As crianças não possuem crenças limitadoras, elas sentem que podem fazer qualquer coisa. Para elas tudo é possível. Então, o que acontece no período de transição quando deixamos de ser crianças e nos tornamos adolescentes? É a partir daí que começamos a acreditar que não podemos fazer tudo que queremos. E por que deixamos de acreditar nisso? Seria pela educação que nossos pais nos deram ou talvez pela imposição de limites do “mundo”?
Acho que podemos e devemos sim escutar a criança que um dia fomos. Talvez lá possamos encontrar a resposta.
Grande abraço Paulo! Apesar de ser grande admiradora sua e de seus livros, estou conhecendo o blog agora. Ficarei contente se puder participar e trocar idéias com freqüencia.
Paulo, sdd.
Coincidência ou não, estava aqui agora pensando exatamente sobre os mistérios e ‘normalidades’ da vida. E o instante mágico, que alguns interpretam como o olhar de Deus sobre nossas vidas em determinados momentos, (mas que para merecê-lo devemos aceitar com resignação as intempéries dessa existência) não me convencem. Não me dou por satisfeita nessa busca….quero mais respostas.
O que estou fazendo aqui…..não parece ser o meu lugar…me sinto uma criança, sozinha e qua ainda não foi alfabetizada em meio a multidão. Relembrando seu artigo “normalidade”…é bem assim que me sinto nos últimos tempos. Porque as pessoas aceitam como normal, tantas esquisitices…
Explicações científicas e tidas como lógicas à parte, porque os oceanos são salgados, porque as marés interferem nos nascimentos? Ou porquê algumas pessoas não teem sequer escolhas na vida? Já notou que algumas delas já nascem sofrendo, esquecidas, abandonadas e maltratadas?
Não consigo entender tanta fome e guerra no mundo.
Onde está Deus….que criou tudo isso…. Porquê não assume o controle desse trem desgovernado? Como pode assistir passivo à tudo isso??

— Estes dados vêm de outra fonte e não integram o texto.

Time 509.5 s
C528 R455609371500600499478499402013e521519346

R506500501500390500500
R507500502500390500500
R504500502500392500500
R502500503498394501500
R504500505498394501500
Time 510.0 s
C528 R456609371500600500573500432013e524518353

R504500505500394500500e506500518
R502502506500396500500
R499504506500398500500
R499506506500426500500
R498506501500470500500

Pela pertinência dos seus textos (li poucos, mas me identifiquei)gostaria que pudesse me fazer indicações de leituras que me ajudem.
Obrigada;
Sucesso pra você e os seus.
Ro
PS
Querido Paulo, em vários momentos da minha vida, os seus livros e textos foram sempre de grande valia para mim … e esse agora deixou-me pensativa … justamente, o instante mágico. A hora de mudar. Sinto crescer dentro de mim essa tremenda insatisfação mas não sei, não pude ainda, o que está tão errado na minha vida … o que preciso de fazer para encontrar, digamos assim, o meu caminho … a descoberta. Sinto que tenho uma missão, que sou diferente … tenho lido e aprendido bastante sobre magia, dons, e em seus livros sempre encontrei bases com as quais me identifiquei … não obstante isso sinto-me só, mesmo rodeada de tanta gente … necessidade de entrar em contacto com Deus, o Universo … as vezes dou por mim com uma vontade inexplicável de ir até uma praia, olhar o mar, sentir o mar, pisar a areia … queria ter por perto, mais perto, alguém como tu, um mestre, alguém que pudesse me conduzir e ajudar a entender todas essas coisas.

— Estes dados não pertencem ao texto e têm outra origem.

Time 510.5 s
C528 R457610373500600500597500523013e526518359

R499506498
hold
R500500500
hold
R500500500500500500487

Um grande beijo … eu precisava de fazer esse desabafo.
Débora.
Momentos magicos…
…os mais simples, e ao mesmo tempo, mais defíceis de
perceber…porque creio que pelo fato de estármos treinados
a uma vida exaustiva e corrida, mal temos tempo e sencibilidade de percebê-los, e contudo aproveitá-los…

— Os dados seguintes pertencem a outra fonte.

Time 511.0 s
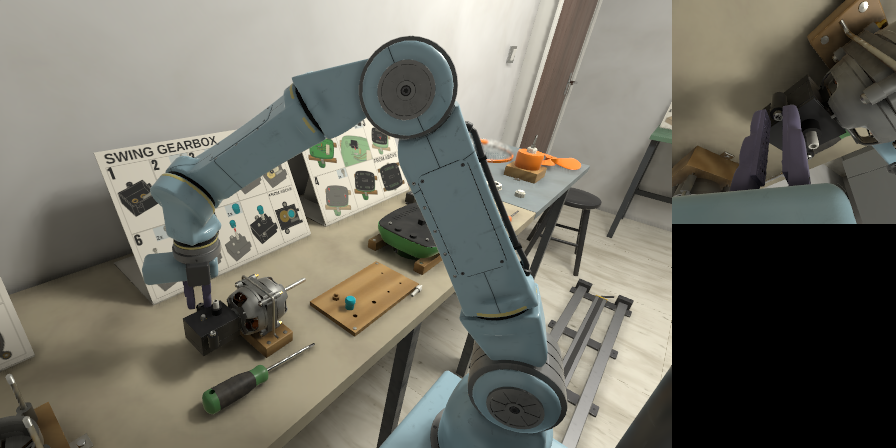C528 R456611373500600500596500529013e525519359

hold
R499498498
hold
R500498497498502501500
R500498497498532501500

Peço sempre à energia mãe(Deus)que me dê sencibilidade e coragem para sentir e me jogar por inteira nesses momentos breves e mágicos que a vida nos dá…
..agradeço a ti também , Paulo Coelho, por me proporcionar esses momentos de compreesão sobre tudo que nos rodeia “fora da rotina exaustiva” …suas mensagens garrego dentro da alma!